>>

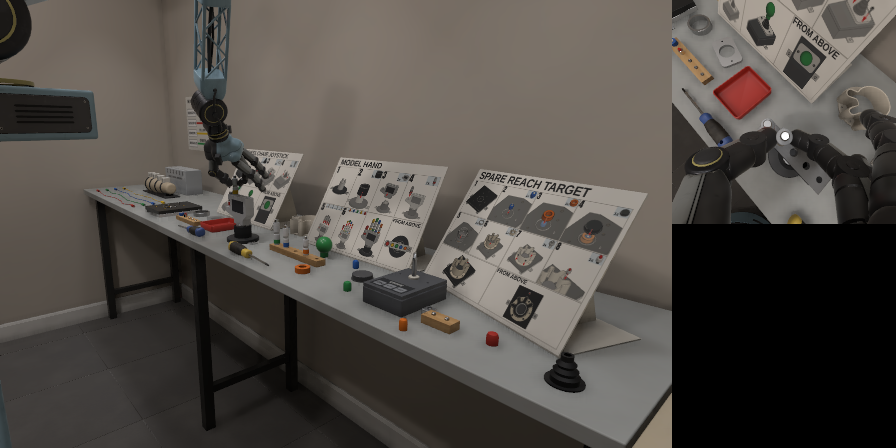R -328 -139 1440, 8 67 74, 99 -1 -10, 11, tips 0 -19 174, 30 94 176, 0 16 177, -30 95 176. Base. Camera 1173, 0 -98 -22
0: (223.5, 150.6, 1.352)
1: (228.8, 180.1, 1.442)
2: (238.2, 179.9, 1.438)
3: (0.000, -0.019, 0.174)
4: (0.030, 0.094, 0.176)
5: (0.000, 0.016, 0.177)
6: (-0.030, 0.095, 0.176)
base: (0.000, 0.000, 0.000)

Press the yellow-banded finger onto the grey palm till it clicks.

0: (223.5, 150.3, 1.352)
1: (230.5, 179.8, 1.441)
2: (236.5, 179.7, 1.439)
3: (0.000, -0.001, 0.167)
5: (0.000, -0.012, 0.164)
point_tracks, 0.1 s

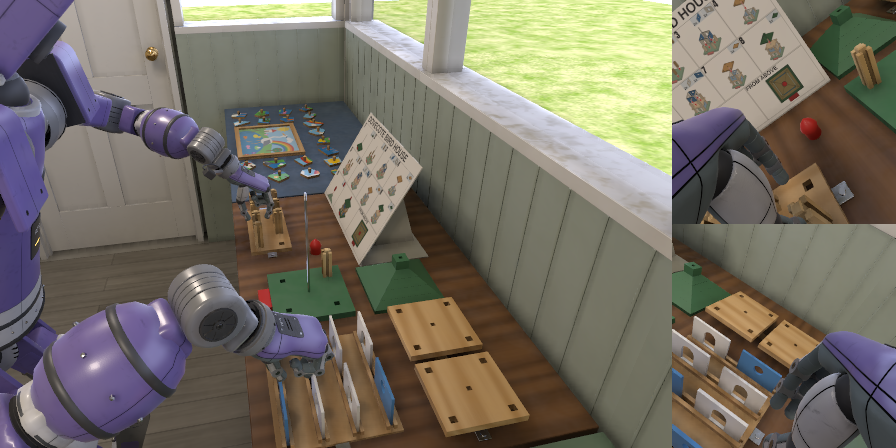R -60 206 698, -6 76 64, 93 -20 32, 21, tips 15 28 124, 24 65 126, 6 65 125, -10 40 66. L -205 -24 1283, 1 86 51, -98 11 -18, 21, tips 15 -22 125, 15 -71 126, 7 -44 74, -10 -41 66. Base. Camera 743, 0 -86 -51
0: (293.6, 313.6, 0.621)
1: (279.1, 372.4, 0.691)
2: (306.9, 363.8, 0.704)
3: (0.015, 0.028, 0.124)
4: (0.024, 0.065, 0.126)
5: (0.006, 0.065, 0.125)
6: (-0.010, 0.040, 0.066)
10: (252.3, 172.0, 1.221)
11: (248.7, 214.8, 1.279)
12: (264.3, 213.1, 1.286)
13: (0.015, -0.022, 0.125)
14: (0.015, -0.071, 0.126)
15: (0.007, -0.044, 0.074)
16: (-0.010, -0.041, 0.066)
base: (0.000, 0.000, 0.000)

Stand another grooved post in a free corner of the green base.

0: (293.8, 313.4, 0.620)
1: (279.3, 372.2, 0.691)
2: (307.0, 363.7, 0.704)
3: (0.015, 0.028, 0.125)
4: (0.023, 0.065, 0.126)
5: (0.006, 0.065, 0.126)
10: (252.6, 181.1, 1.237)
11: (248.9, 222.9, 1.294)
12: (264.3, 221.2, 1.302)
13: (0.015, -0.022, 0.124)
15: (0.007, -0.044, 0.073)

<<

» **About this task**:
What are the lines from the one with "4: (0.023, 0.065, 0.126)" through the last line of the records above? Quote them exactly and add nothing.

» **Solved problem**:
4: (0.023, 0.065, 0.126)
5: (0.006, 0.065, 0.126)
10: (252.6, 181.1, 1.237)
11: (248.9, 222.9, 1.294)
12: (264.3, 221.2, 1.302)
13: (0.015, -0.022, 0.124)
15: (0.007, -0.044, 0.073)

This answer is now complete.